Die Charakterstärke dieser Menschen macht uns Mut, auch heute
konsequent gegen Faschismus und Krieg für eine Welt des Friedens
und der Freiheit zu kämpfen. Die Vernichtung des Nazismus mit allen
seinen Wurzeln das ist auch unsere Losung.

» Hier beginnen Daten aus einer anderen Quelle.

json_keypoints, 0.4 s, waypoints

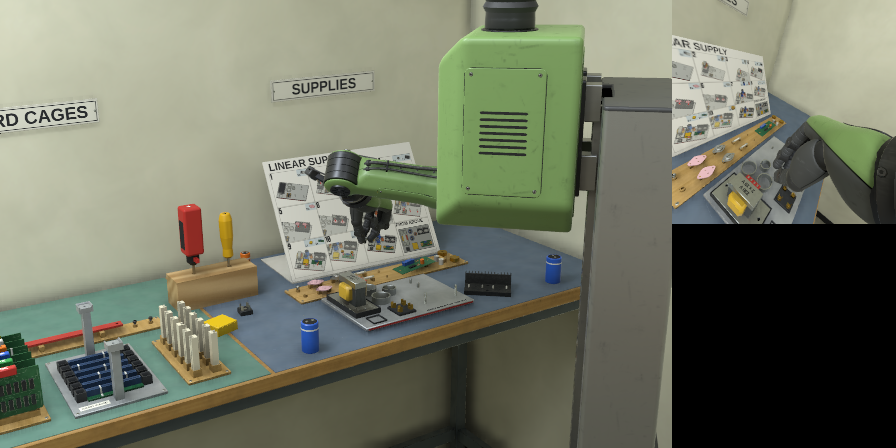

Wir wollen zeigen, dass alle, die es ernst meinen mit dem Schwur
"Nie wieder Faschismus! Nie wieder Krieg!" Konsequenzen
daraus ziehen müssen - auch und gerade heute. Wir rufen alle
Menschen im Ennepe-Ruhr-Kreises auf, sich an den Veranstaltungen zum
8. Mai 2011 zu beteiligen, dem antifaschistischen Widerstand zu
gedenken und mit uns nach neuen Perspektiven für eine demokratische
und soziale Gesellschaft zu suchen.
Hierzu ist es notwenig antifaschistische Bündnisse zu
schmieden, aus der Geschichte die richtigen Lehren für heute zu
ziehen und diese in politische Forderungen und Taten umzusetzen. Der
Widerstand gegen den Nationalismus muss organisiert werden!
Antifaschismus ist auch Internationalismus,
Völkerfreundschaft und Internationale Solidarität!